10  Strings

The string datatype represents textual messages, comprised of any number of alphanumeric characters.

10.1 Characteristics

There are three ways to construct a string: by using single quotes, double quotes, or a multi-line string.

Single quotes (') on the extremities:

message = 'HELLO WORLD'
print(message)
HELLO WORLD

Double quotes (") on the extremities:

message = "HELLO WORLD"
print(message)
HELLO WORLD

Multiline string, uses triple quotes (""") on the extremities:

message = """
This is a menu for our application.

To get started, follow these instructions:

  1. __________
  2. ____________
  3. _____________

"""
print(message)

This is a menu for our application.

To get started, follow these instructions:

  1. __________
  2. ____________
  3. _____________

In practice, we might prefer to use double quotes by default. This allows us to use single quotes inside for contractions, whereas this would otherwise break the quoting level:

message = "It's awesome!"
print(message)
It's awesome!
#message = 'It's awesome!' # NOT VALID (BREAKS QUOTING LEVEL)
#print(message)

10.2 Operations

In practice, some common operations we perform with strings include concatenation, case manipulation, and substring checking, among others.

10.2.1 Concatenation

message = "HELLO" + "WORLD"
print(message)

message = "HELLO " + "WORLD"
print(message)

message = "HELLO" + " WORLD"
print(message)

message = "HELLO" + " " + "WORLD"
print(message)
HELLOWORLD
HELLO WORLD
HELLO WORLD
HELLO WORLD

10.2.2 Format Strings

As an alternative to concatenation, we can use a format string to dynamically compile a string.

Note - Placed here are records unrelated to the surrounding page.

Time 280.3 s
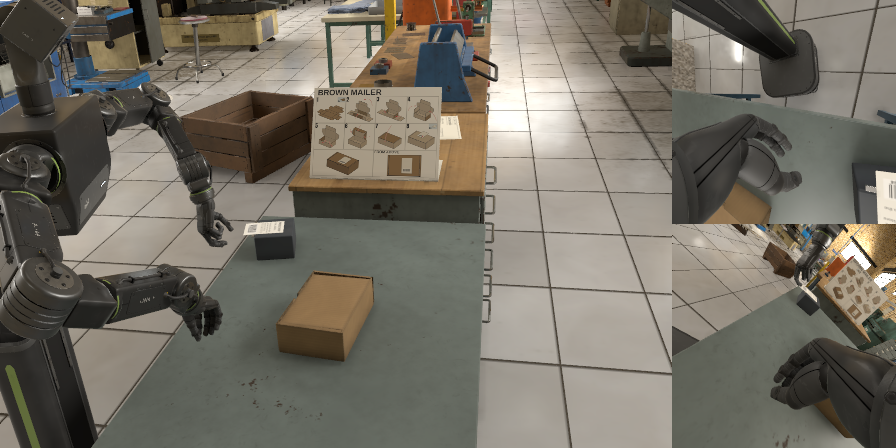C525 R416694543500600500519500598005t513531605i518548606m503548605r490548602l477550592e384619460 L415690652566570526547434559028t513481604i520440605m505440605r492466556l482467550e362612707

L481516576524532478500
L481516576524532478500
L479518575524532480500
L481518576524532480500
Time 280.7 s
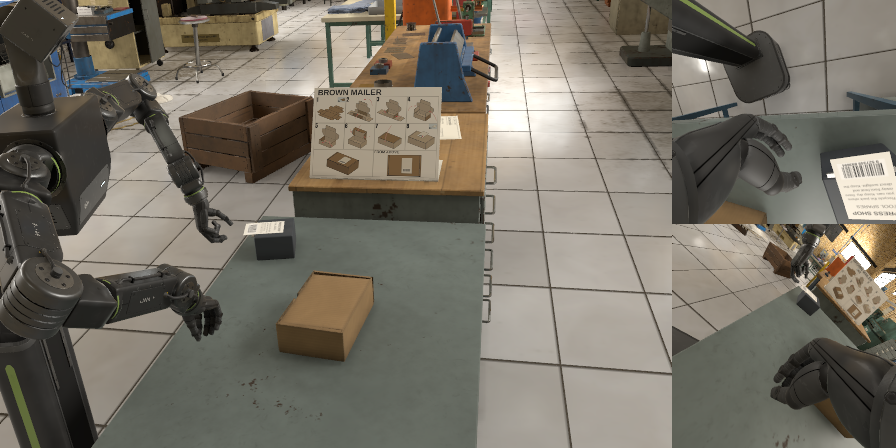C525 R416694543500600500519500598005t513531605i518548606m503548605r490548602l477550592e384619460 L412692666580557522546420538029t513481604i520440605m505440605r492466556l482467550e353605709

Recall that we are not able to concatenate strings with non-string datatypes such as numbers. To overcome this limitation, we could use string conversion function, or more commonly, a format string.

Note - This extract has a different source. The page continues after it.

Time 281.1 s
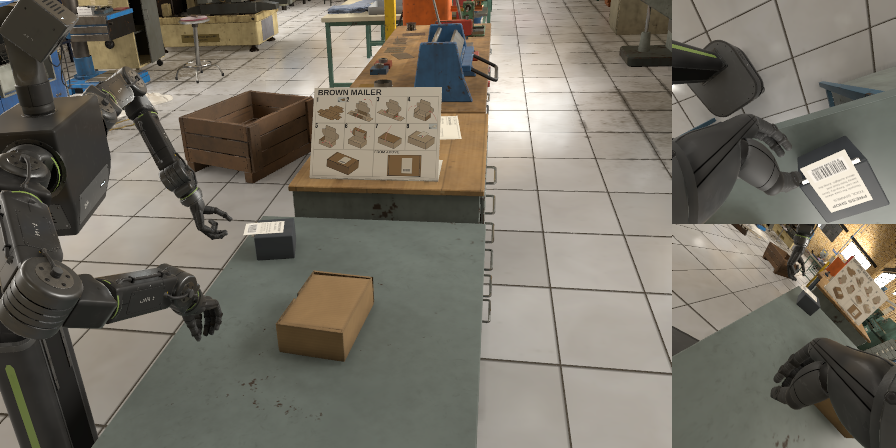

The format string allows us to inject one or more variables into a string.

To implement a format string, we need the letter f immediately preceding the string. And we need curly braces ({}) inside the string. This allows us to inject a variable inside the curly braces:

price = 4.5
print(f"PRICE: ${price}")
PRICE: $4.5

We can use a formatting directive such as :.2f to format a number to two decimal places, for example to format a number as US Dollars (USD):

price = 4.5
print(f"PRICE: ${price:.2f}")
PRICE: $4.50

A formatting directive such as :, to use a thousands separator:

shares = 120000
print(f"SHARES: {shares:,}")
SHARES: 120,000

Notice, it is possible to inject multiple variables in the format string, and to mix and match formatting directives:

price = 4.5
shares = 120000
stake = price * shares
print(f"PRICE: ${price:.2f} | SHARES: {shares:,} | STAKE: ${stake:,.2f}")
PRICE: $4.50 | SHARES: 120,000 | STAKE: $540,000.00

10.2.3 Case Manipulation

Converting to all uppercase:

"hello WorlD".upper()
'HELLO WORLD'

Converting to all lowercase:

"hello WorlD".lower()
'hello world'

Converting to title case, where the first letter of each word is capitalized:

"hello WorlD".title()
'Hello World'

10.2.4 Substring Checking

We can use the inclusion operator to perform substring checking:

"h" in "hello world"
True

Note this is case sensitive:

"H" in "hello world"
False

10.2.5 Substring Replacement

It is possible to replace all instances of a substring within a larger string:

"hello world. as the world turns.".replace("world", "globe")
'hello globe. as the globe turns.'

10.2.6 Length Checking

A string is like a list of individual characters.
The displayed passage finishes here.